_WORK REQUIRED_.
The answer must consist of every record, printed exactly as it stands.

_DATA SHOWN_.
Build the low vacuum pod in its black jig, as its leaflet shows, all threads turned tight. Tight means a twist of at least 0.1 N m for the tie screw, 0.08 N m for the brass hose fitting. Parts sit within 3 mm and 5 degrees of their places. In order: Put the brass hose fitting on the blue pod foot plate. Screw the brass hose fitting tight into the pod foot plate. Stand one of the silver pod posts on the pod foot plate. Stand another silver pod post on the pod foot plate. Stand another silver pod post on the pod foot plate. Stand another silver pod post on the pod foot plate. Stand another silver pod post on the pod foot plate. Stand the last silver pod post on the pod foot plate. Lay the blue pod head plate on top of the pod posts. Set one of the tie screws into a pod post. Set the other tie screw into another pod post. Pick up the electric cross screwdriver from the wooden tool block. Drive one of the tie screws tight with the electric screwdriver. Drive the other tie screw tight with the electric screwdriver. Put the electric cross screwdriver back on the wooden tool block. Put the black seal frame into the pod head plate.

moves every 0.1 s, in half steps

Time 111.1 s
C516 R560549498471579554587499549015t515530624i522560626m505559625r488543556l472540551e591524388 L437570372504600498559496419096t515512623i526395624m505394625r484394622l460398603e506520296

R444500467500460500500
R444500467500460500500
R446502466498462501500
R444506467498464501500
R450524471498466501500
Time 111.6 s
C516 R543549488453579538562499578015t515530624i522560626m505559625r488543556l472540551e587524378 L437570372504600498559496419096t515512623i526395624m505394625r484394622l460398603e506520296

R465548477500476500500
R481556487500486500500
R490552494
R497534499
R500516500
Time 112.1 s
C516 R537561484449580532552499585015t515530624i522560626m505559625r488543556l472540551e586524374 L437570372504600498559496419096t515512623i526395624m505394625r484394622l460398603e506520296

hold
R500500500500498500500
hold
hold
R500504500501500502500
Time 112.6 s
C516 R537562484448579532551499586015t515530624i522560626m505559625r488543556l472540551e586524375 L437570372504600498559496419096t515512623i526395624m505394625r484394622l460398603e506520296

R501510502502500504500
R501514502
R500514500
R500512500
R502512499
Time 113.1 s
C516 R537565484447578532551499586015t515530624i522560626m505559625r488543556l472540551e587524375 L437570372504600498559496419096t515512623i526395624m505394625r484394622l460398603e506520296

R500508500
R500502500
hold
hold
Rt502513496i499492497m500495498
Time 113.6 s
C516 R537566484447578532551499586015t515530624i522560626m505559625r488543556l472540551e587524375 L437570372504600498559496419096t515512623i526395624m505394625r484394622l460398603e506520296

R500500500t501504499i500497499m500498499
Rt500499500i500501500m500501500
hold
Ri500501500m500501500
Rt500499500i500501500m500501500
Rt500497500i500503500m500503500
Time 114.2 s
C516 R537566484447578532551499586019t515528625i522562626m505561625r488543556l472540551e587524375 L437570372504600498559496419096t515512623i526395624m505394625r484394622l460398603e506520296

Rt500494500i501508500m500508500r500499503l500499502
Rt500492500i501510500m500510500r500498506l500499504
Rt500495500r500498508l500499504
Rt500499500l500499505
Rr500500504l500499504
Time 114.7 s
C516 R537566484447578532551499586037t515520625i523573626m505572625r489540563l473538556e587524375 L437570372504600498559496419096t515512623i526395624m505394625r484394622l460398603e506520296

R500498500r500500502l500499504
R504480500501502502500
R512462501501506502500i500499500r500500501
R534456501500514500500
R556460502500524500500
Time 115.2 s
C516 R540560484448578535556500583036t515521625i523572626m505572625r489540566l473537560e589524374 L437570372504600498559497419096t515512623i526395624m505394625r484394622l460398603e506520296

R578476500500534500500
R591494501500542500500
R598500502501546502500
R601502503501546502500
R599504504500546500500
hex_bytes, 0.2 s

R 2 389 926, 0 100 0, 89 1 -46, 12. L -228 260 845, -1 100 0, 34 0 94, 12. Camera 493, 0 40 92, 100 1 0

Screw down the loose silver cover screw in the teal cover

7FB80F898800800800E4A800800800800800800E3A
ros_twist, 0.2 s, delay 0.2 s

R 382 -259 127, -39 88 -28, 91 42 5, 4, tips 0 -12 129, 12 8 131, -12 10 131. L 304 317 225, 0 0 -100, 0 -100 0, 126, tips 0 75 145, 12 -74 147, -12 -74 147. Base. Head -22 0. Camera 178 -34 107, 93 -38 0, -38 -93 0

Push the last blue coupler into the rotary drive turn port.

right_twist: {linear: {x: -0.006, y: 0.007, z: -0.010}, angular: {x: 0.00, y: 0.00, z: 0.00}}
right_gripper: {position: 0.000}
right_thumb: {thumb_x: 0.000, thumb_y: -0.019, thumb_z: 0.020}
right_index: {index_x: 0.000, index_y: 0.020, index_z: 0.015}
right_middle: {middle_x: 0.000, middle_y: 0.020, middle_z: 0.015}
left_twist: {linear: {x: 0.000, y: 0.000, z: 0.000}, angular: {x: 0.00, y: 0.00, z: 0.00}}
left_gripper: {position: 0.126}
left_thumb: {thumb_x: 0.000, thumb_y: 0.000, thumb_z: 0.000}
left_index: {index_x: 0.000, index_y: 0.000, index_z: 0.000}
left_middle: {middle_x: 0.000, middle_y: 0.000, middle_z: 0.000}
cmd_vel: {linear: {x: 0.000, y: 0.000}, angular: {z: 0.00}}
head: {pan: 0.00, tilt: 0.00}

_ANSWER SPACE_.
Build the low vacuum pod in its black jig, as its leaflet shows, all threads turned tight. Tight means a twist of at least 0.1 N m for the tie screw, 0.08 N m for the brass hose fitting. Parts sit within 3 mm and 5 degrees of their places. In order: Put the brass hose fitting on the blue pod foot plate. Screw the brass hose fitting tight into the pod foot plate. Stand one of the silver pod posts on the pod foot plate. Stand another silver pod post on the pod foot plate. Stand another silver pod post on the pod foot plate. Stand another silver pod post on the pod foot plate. Stand another silver pod post on the pod foot plate. Stand the last silver pod post on the pod foot plate. Lay the blue pod head plate on top of the pod posts. Set one of the tie screws into a pod post. Set the other tie screw into another pod post. Pick up the electric cross screwdriver from the wooden tool block. Drive one of the tie screws tight with the electric screwdriver. Drive the other tie screw tight with the electric screwdriver. Put the electric cross screwdriver back on the wooden tool block. Put the black seal frame into the pod head plate.

moves every 0.1 s, in half steps

Time 111.1 s
C516 R560549498471579554587499549015t515530624i522560626m505559625r488543556l472540551e591524388 L437570372504600498559496419096t515512623i526395624m505394625r484394622l460398603e506520296

R444500467500460500500
R444500467500460500500
R446502466498462501500
R444506467498464501500
R450524471498466501500
Time 111.6 s
C516 R543549488453579538562499578015t515530624i522560626m505559625r488543556l472540551e587524378 L437570372504600498559496419096t515512623i526395624m505394625r484394622l460398603e506520296

R465548477500476500500
R481556487500486500500
R490552494
R497534499
R500516500
Time 112.1 s
C516 R537561484449580532552499585015t515530624i522560626m505559625r488543556l472540551e586524374 L437570372504600498559496419096t515512623i526395624m505394625r484394622l460398603e506520296

hold
R500500500500498500500
hold
hold
R500504500501500502500
Time 112.6 s
C516 R537562484448579532551499586015t515530624i522560626m505559625r488543556l472540551e586524375 L437570372504600498559496419096t515512623i526395624m505394625r484394622l460398603e506520296

R501510502502500504500
R501514502
R500514500
R500512500
R502512499
Time 113.1 s
C516 R537565484447578532551499586015t515530624i522560626m505559625r488543556l472540551e587524375 L437570372504600498559496419096t515512623i526395624m505394625r484394622l460398603e506520296

R500508500
R500502500
hold
hold
Rt502513496i499492497m500495498
Time 113.6 s
C516 R537566484447578532551499586015t515530624i522560626m505559625r488543556l472540551e587524375 L437570372504600498559496419096t515512623i526395624m505394625r484394622l460398603e506520296

R500500500t501504499i500497499m500498499
Rt500499500i500501500m500501500
hold
Ri500501500m500501500
Rt500499500i500501500m500501500
Rt500497500i500503500m500503500
Time 114.2 s
C516 R537566484447578532551499586019t515528625i522562626m505561625r488543556l472540551e587524375 L437570372504600498559496419096t515512623i526395624m505394625r484394622l460398603e506520296

Rt500494500i501508500m500508500r500499503l500499502
Rt500492500i501510500m500510500r500498506l500499504
Rt500495500r500498508l500499504
Rt500499500l500499505
Rr500500504l500499504
Time 114.7 s
C516 R537566484447578532551499586037t515520625i523573626m505572625r489540563l473538556e587524375 L437570372504600498559496419096t515512623i526395624m505394625r484394622l460398603e506520296

R500498500r500500502l500499504
R504480500501502502500
R512462501501506502500i500499500r500500501
R534456501500514500500
R556460502500524500500
Time 115.2 s
C516 R540560484448578535556500583036t515521625i523572626m505572625r489540566l473537560e589524374 L437570372504600498559497419096t515512623i526395624m505394625r484394622l460398603e506520296

R578476500500534500500
R591494501500542500500
R598500502501546502500
R601502503501546502500
R599504504500546500500
hex_bytes, 0.2 s

R 2 389 926, 0 100 0, 89 1 -46, 12. L -228 260 845, -1 100 0, 34 0 94, 12. Camera 493, 0 40 92, 100 1 0

Screw down the loose silver cover screw in the teal cover

7FB80F898800800800E4A800800800800800800E3A
ros_twist, 0.2 s, delay 0.2 s

R 382 -259 127, -39 88 -28, 91 42 5, 4, tips 0 -12 129, 12 8 131, -12 10 131. L 304 317 225, 0 0 -100, 0 -100 0, 126, tips 0 75 145, 12 -74 147, -12 -74 147. Base. Head -22 0. Camera 178 -34 107, 93 -38 0, -38 -93 0

Push the last blue coupler into the rotary drive turn port.

right_twist: {linear: {x: -0.006, y: 0.007, z: -0.010}, angular: {x: 0.00, y: 0.00, z: 0.00}}
right_gripper: {position: 0.000}
right_thumb: {thumb_x: 0.000, thumb_y: -0.019, thumb_z: 0.020}
right_index: {index_x: 0.000, index_y: 0.020, index_z: 0.015}
right_middle: {middle_x: 0.000, middle_y: 0.020, middle_z: 0.015}
left_twist: {linear: {x: 0.000, y: 0.000, z: 0.000}, angular: {x: 0.00, y: 0.00, z: 0.00}}
left_gripper: {position: 0.126}
left_thumb: {thumb_x: 0.000, thumb_y: 0.000, thumb_z: 0.000}
left_index: {index_x: 0.000, index_y: 0.000, index_z: 0.000}
left_middle: {middle_x: 0.000, middle_y: 0.000, middle_z: 0.000}
cmd_vel: {linear: {x: 0.000, y: 0.000}, angular: {z: 0.00}}
head: {pan: 0.00, tilt: 0.00}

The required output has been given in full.